Christiana Stilianidou 18 • 04 • 2019

Removal of the obligation to lift banking secrecy for the scrutiny of asset declarations

Christiana Stilianidou
Removal of the obligation to lift banking secrecy for the scrutiny of asset declarations
18 • 04 • 2019

Article 3B of Law 3213/2003 previously established that the lifting of banking, stock exchange, tax and professional secrecy was a mandatory condition for the scrutiny of asset declarations by the CIDA Committee.  Article 209 of Law 4635/2019 amended this article, adding the words “if necessary,” and thus transforming the previously mandatory removal of secrecy into merely a possibility that can be pursued ‘if necessary’, raising concerns for transparency and accountability.

The Committee of Parliament for the Investigation of Declarations of Assets (CIDA) of Article 3A of law 3213/2003 is a special body which verifies and scrutinises the declarations of assets of politicians and judicial officials.  It is Article 3B of Law 3213/2003 that defines the functions of the Committee, as well as the ways in which it can and should carry out the scrutiny of asset declarations.  

Article 3B of law 3213/2003 has previously been amended by Article 15 of law 4606/2019 (Government Gazette 57 A ‘/ 11-04-2019) which added the following phrase: “The harnessing of information collected through the lifting of banking, stock market, tax and professional secrecy is a precondition for the completion of any scrutiny procedure of the Committee’s competence.” This made the lifting of such secrecy mandatory in the scrutiny of asset declarations. The purpose of this provision was, among other things, to strengthen the credibility of the auditing, as well as to speed up the process (see this article as well as pages 56, 59, 61 of the parliamentary minutes).
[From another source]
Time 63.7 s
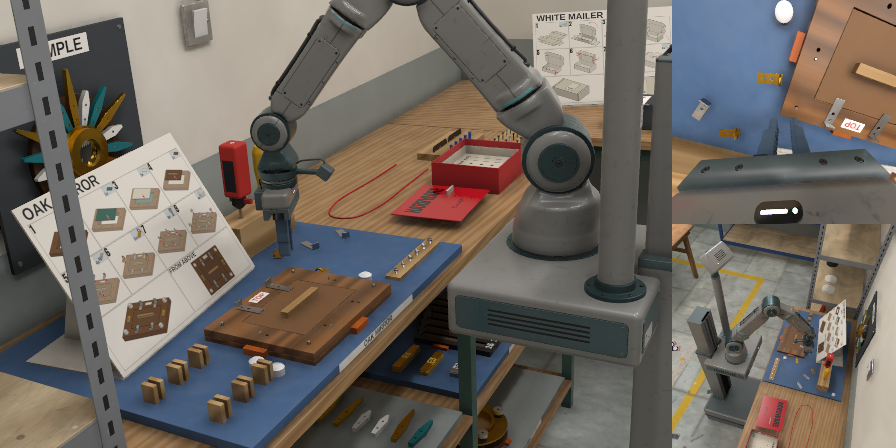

It is noted at this point that this provision was introduced for voting through a legislative amendment and was voted against by the then opposition party MPs of New Democracy and Golden Dawn (see page 68 of the parliamentary minutes), a fact which was later commented on by the then Government.

However, with this modification and the addition of the words “if necessary”: a) the removal of secrecy becomes merely possible, rather than mandatory; b) it creates a process where some asset declarations will ‘slip through the net’, whilst requiring a second level of decision making for who is to judge, and how, which statements necessitate the removal of secrecy; c) it undermines the very notion of asset declaration statements, particularly in regard to their purpose of showing the origin of the assets held; and d) it raises questions  about the purpose of the amendment. (see p. 40 of the minutes of the 24-10 sitting of Parliament and pp. 76-77, 87, of the minutes of the 23-10-2019 sitting of Parliament). 
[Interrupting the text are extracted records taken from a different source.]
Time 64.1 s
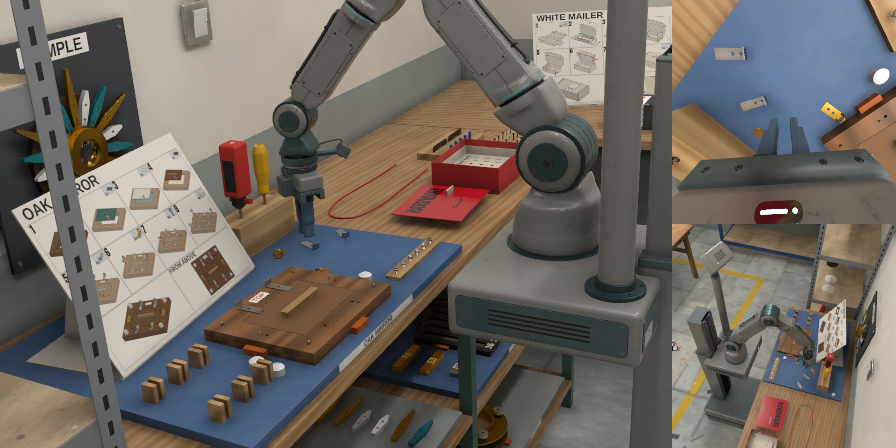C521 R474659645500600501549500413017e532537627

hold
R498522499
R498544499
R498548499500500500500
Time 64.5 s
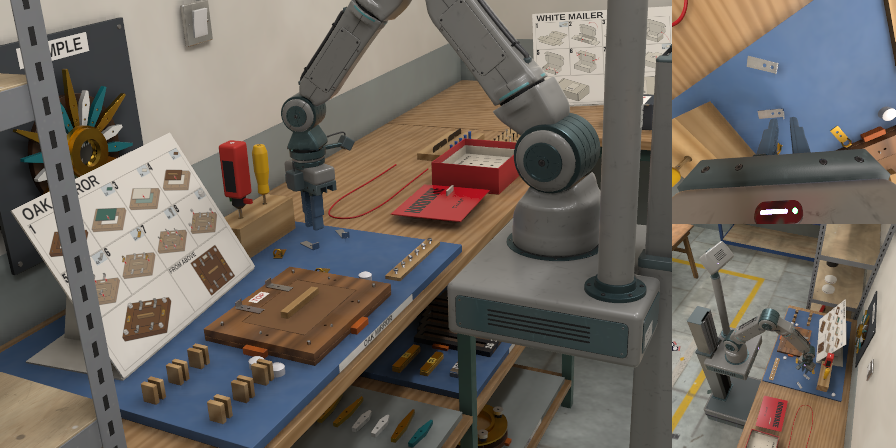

According to Vouliwatch, “This provision undermines transparency and accountability in relation to the crucial issue of our MPs’ finances… and is a serious step backwards in terms of legislation”, as among other things it “weakens” the obligation to remove secrecy, and may have the effect, in at least some cases where it is not deemed necessary to remove said secrecy, of the Committee’s scrutiny being based on what is presented in the declaration rather than a truly mandatory scrutiny of the flow of assets of the person in question.

Where is the problem with the Rule of Law?

The obligation to submit asset declarations aims to enhance transparency and strengthen democracy, and is a key tool in preventing corruption. Through the submission of these declarations by those obliged to do so, and their scrutiny by the appropriate bodies, it can be determined what assets are held by those in positions of power, and where they came from, which enables corruption to be detected, prevented, or investigated, if necessary.

Article 15 of law 4606/2019 amended article 3B of law 3213/2003, making the lifting of banking secrecy mandatory in the scrutiny of asset declarations for those under the jurisdiction of the CIDA Committee (politicians, judicial officers etc.).

This obligation to remove secrecy and the harnessing of the information derived from it constituted another “tool” that could be said to strengthen the reliability and thoroughness of the scrutiny process.

However, just a few months later, Article 209 of law 4635/2019 replaced the mandatory lifting of secrecy with the possible lifting of secrecy, raising concerns that this legislative “regression” may affect transparency and accountability.